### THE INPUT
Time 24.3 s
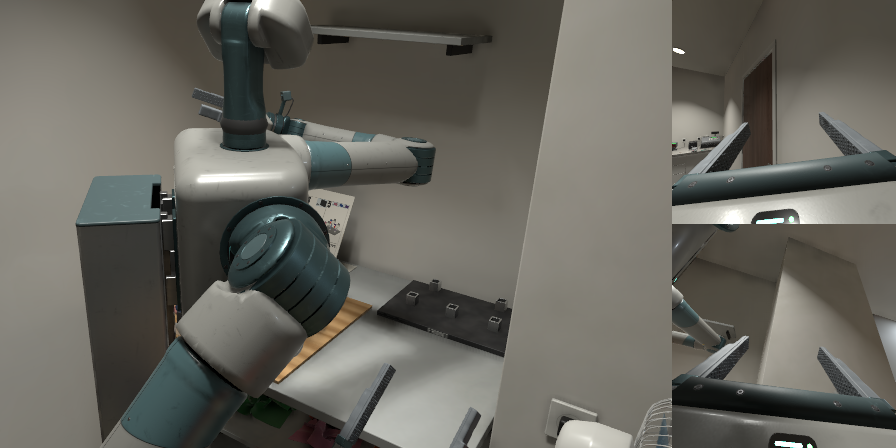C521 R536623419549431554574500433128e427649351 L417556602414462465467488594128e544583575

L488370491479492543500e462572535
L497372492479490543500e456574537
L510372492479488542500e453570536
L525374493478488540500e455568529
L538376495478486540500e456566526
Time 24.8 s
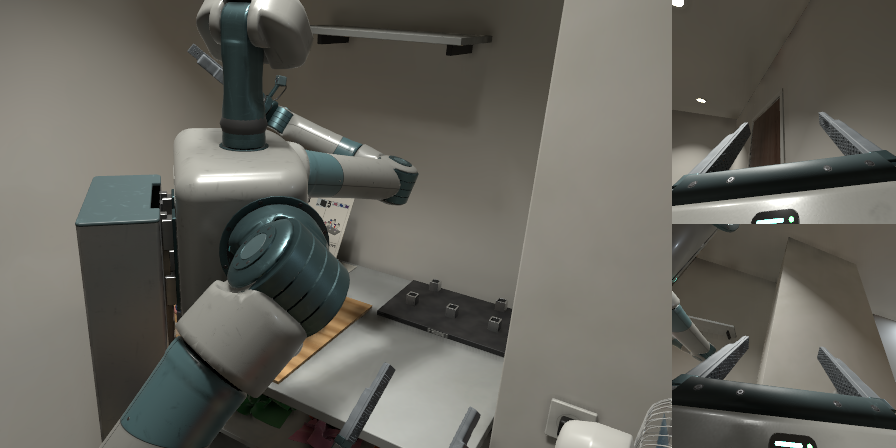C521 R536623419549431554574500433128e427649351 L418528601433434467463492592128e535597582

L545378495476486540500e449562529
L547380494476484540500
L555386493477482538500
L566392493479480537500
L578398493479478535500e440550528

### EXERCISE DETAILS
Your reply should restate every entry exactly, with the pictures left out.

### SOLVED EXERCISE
Time 24.3 s
C521 R536623419549431554574500433128e427649351 L417556602414462465467488594128e544583575

L488370491479492543500e462572535
L497372492479490543500e456574537
L510372492479488542500e453570536
L525374493478488540500e455568529
L538376495478486540500e456566526
Time 24.8 s
C521 R536623419549431554574500433128e427649351 L418528601433434467463492592128e535597582

L545378495476486540500e449562529
L547380494476484540500
L555386493477482538500
L566392493479480537500
L578398493479478535500e440550528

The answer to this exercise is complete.